- Genre: Hymn
- Written: 1881
- Text: C.W. Fry
- Based on: Song of Solomon 2:1
- Meter: 14.11.14.11.13.10 with refrain
- Melody: "Salvationist" by William S. Hays (arranged by Ira D. Sankey)

= The Lily of the Valley =

1881 Salvation Army hymn

"The Lily of the Valley" ("I've Found a Friend in Jesus") is a Christian hymn written by Charles William Fry (1837–1882) in London for the Salvation Army. Ira D. Sankey arranged the words to the music of "The Little Old Log Cabin In The Lane" composed by Will Hays.

==History==

The Lily of the Valley is a standard gospel song which has appeared in many protestant hymnals. It was written by Charles W. Fry reflecting his experience with the Salvation Army.

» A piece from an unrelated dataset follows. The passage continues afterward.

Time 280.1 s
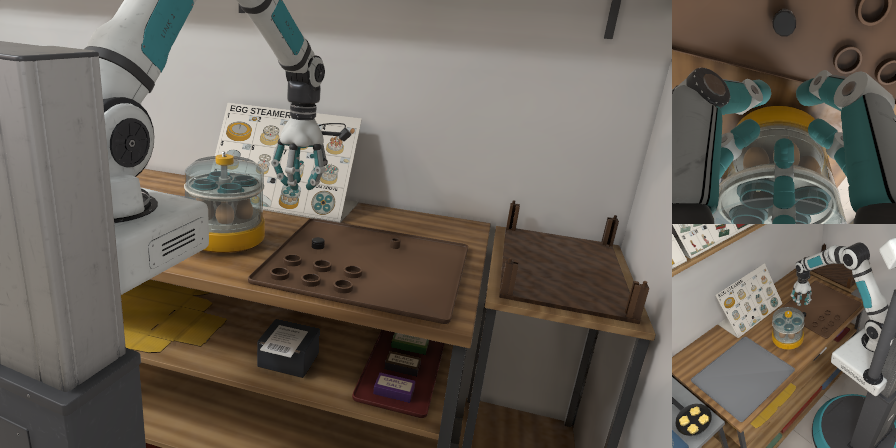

Fry and his family were members of the Salvation Army organization founded by William Booth which was then in crisis. It is recorded that Fry did not like the abuse he saw hurled at the Salvation Army when they established their ministry in 1878 in Salisbury, where the Fry family lived. Mr. Fry, who was a bricklayer, and his three sons offered to serve as bodyguards for the Salvation Army workers. The next day the four men arrived with their “weapons". These weapons consisted of two cornets, a trombone and a small tuba. In between fighting off the troublemakers, the Fry men played, and their music attracted a crowd for the Salvation Army preachers. This was the first Salvation Army brass band with Mr. Fry as the leader of the band as inscribed on his grave stone.

Fry took the term "Lily of the Valley" from the book of Song of Solomon 2:1 < I am the rose of Sharon, the lily of the valley …>. He used this verse of Scripture to represent the message of the preacher William Booth to the people during the protests of 1881 describing a personal, intimate relationship with Jesus. Those words were first published in the December 29, 1881, edition of the Salvation Army national magazine, the War Cry.
Charles Fry died the year after publishing the hymn, on August 24, 1882, in Park Hall, Polmont, Scotland.
American evangelist Ira D. Sankey adapted Fry's words to the music of "The Little Old Log Cabin in the Lane" composed in 1871 by Will Hays for a secular minstrel show.

==Lyrics==
The opening verse and chorus:

I've found a friend in Jesus,— He's ev'rything to me
He's the fairest of ten thousand to my soul!
The "Lily of the Valley," in Him alone I see,
All I need to cleanse and make me fully whole
In sorrow He's my comfort, in trouble He's my stay
He tells me ev'ry care on Him to Roll

(chorus)
He's the "Lily of the Valley," the Bright and Morning Star
He's the fairest of ten thousand to my soul

"The Lily of the Valley" is a gospel standard and appears in almost all Protestant hymnals.

Some hymnals such as the Church of the Nazarene hymnal in the mid 20th century added the word Hallelujah after the word roll.

==Bibliography==
- Sankey, Ira D. My Life and the Story of the Gospel Hymns and of Sacred Songs and Solos. Philadelphia: The Sunday School times Company (1906).